I don’t believe it is fair to say that there were some config/structural errors in my repo. We have made different choices and those choices make different performance tradeoffs. If rebuild time is most critical to you then perhaps your configuration is best for you. The babel-loader vs ts-loader is not the relevant thing to look at here - they both have fast rebuild times. The issue here is comparing webpack in watch mode vs tsc -b -w. Your setup uses project references for backend build but not for frontend. They share a single typescript codebase so I don’t think there is a problem with that. You gain fast development rebuilds at the expense of a slower development start time. If you are happy with that tradeoff that is fine. Others may have different priorities and choose to go a different way.

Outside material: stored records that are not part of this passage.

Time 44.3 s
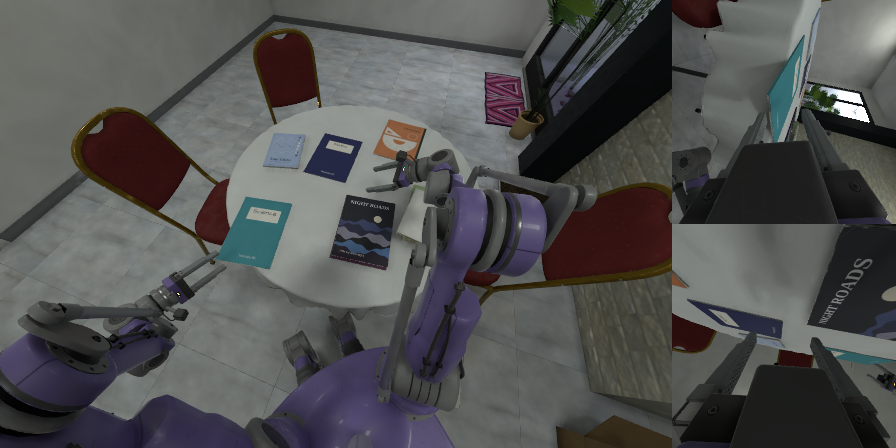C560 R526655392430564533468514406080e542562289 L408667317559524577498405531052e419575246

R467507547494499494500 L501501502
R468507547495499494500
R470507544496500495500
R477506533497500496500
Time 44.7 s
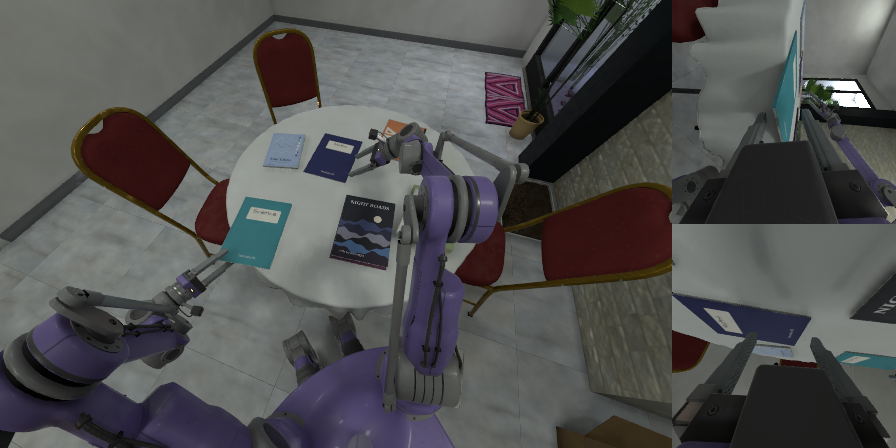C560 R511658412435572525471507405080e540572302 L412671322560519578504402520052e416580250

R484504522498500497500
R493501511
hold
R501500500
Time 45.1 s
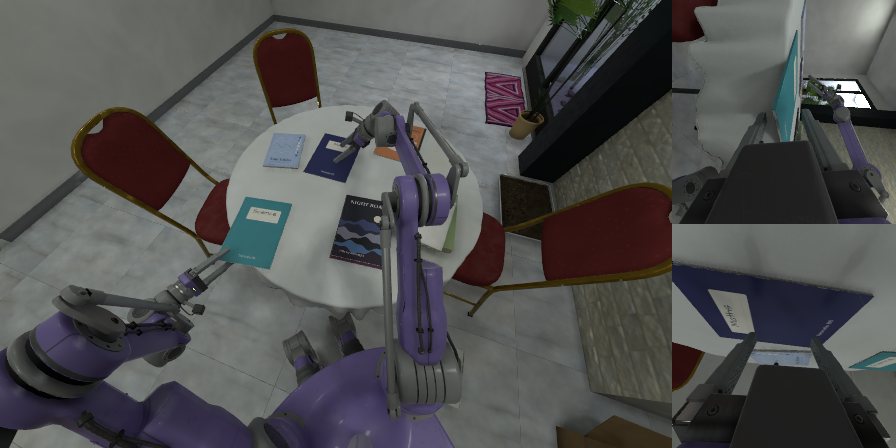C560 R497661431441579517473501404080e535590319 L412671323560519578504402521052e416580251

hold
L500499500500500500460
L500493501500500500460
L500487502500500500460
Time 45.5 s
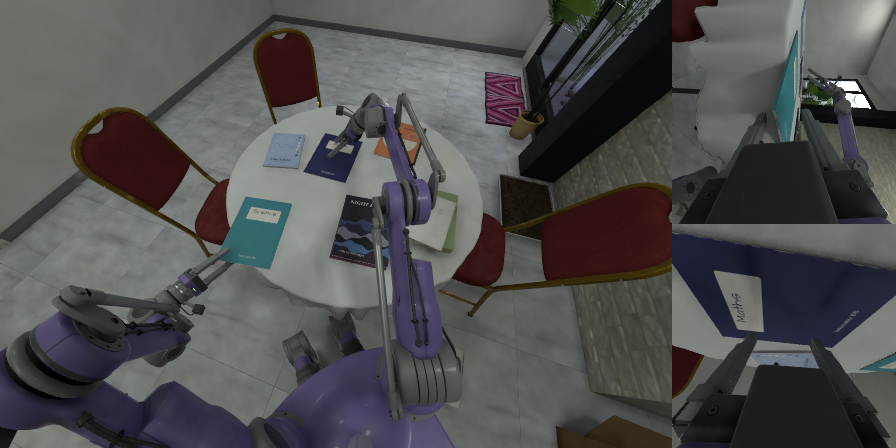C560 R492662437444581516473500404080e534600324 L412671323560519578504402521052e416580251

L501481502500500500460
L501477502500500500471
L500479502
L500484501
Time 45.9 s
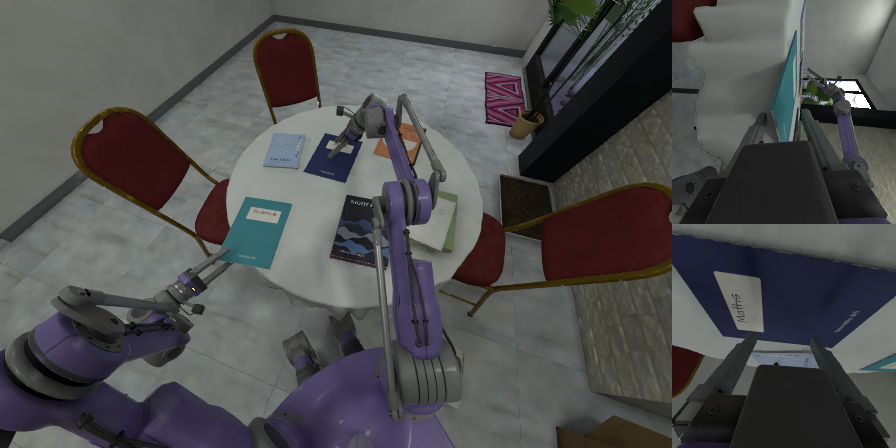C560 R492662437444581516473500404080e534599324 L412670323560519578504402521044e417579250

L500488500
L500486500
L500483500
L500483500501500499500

I did bloat the codebase as you suggested and found ts-loader is behaving exactly as expected. Its performance with project references is the same as running tsc -b -w in a separate process. Having project references integrated into ts-loader means you can build your project with a single webpack command rather than managing a 2-stage flow.

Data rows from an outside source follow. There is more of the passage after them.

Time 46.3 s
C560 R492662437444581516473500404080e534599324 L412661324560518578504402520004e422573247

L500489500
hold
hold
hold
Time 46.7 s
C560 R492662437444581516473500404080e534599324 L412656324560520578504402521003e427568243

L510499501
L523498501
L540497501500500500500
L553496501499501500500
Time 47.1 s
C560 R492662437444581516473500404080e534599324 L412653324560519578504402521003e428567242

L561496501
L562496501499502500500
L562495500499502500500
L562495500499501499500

Your benchmarks have uncovered some interesting points about different ways to configure projects. I don’t believe they show that there is a bug in ts-loader or that ts-loader’s performance is worse than alternative methods.

It is also clear that using project references with webpack is not straightforward and documentation is badly needed. I intend to add some documentation and examples to ts-loader so that others can get the most of out this great feature which has been added to tsc.

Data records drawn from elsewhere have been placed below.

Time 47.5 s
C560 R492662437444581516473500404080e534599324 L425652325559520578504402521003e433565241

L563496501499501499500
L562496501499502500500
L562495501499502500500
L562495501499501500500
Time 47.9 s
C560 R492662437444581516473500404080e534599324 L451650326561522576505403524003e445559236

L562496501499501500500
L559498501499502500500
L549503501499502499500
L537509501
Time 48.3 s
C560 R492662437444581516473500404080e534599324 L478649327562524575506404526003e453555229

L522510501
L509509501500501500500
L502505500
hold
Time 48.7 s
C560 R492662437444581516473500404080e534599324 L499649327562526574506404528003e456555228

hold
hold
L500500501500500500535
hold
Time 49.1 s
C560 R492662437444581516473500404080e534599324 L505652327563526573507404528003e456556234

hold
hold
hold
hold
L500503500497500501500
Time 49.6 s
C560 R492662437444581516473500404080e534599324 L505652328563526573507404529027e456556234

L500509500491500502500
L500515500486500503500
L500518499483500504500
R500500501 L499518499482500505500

@desmap, I forked the demo repo as you suggested and added webpack.config.js to test the various options. In the readme I have detailed what I found. I won’t repeat that all here but in summary, ts-loader, project references, transpileOnly & ForkTsCheckerWebpackPlugin are all working as expected. I am not seeing a bug in ts-loader here. You can see the repo at:

https://github.com/appzuka/project-references-demo

It is certainly possible that with larger projects we will see a significant performance slowdown. I will try to expand the repo to test this although I have another project using all of ts-loader, project references, transpileOnly & ForkTsCheckerWebpackPlugin and it works fine (initial build is around 30 seconds).

Hopefully, you can see where this code differs from yours and understand why you are seeing something different. If you can share a repo showing the behaviour you benchmarked I’ll take a look.

If you’d like to look into submitting a PR to resolve this we’ll happily take a look.

Are you serious?

I don’t know the code base, I spent now 48h in benchmarking your lib and asking me for a PR is—no offense—borderline.

I could offer you to make a PR on the docs which states ‘project ref support is highly experimental’, so other users don’t fall in the same rabbit hole like I did. It’s your lib and you hurt your and fork-ts-checker’s users with keeping this bug alive. It’s your call and I wish you all the best!

I submitted a PR to for ts-loader’s docs to make it clear that transpileOnly has no effect on project references.

The code I used to confirm ts-loader is running correctly on a large codebase is available in the benchmark branch of the repo I shared:

https://github.com/appzuka/project-references-demo/tree/benchmark

The steps to run the benchmarks and the times I obtained on my system (WSL2, i7 3.4GHz) are in the readme.